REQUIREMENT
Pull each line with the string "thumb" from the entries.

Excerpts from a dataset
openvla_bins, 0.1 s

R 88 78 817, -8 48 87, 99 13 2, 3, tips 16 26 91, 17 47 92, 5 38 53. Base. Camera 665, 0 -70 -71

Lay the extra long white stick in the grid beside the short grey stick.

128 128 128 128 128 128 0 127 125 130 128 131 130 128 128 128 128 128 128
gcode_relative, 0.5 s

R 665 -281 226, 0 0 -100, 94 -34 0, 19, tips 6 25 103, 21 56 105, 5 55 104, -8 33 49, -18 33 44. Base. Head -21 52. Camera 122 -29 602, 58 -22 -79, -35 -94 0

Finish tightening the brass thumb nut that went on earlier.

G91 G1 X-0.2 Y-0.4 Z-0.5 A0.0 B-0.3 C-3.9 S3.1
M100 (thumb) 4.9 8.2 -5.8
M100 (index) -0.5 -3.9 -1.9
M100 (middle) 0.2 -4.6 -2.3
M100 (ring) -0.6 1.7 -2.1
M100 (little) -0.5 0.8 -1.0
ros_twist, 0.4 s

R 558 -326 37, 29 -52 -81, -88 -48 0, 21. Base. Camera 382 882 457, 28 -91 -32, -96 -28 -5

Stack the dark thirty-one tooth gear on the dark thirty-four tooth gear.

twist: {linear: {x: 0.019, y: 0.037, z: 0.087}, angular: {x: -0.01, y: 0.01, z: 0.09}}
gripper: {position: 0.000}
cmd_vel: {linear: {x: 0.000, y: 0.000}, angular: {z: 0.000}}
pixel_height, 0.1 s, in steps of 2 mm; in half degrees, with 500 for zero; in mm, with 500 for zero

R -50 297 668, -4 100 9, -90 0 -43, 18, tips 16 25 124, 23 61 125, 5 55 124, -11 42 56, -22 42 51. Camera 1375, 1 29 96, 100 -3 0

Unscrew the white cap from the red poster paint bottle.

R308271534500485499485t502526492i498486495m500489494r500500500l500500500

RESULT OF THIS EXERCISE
Finish tightening the brass thumb nut that went on earlier.
M100 (thumb) 4.9 8.2 -5.8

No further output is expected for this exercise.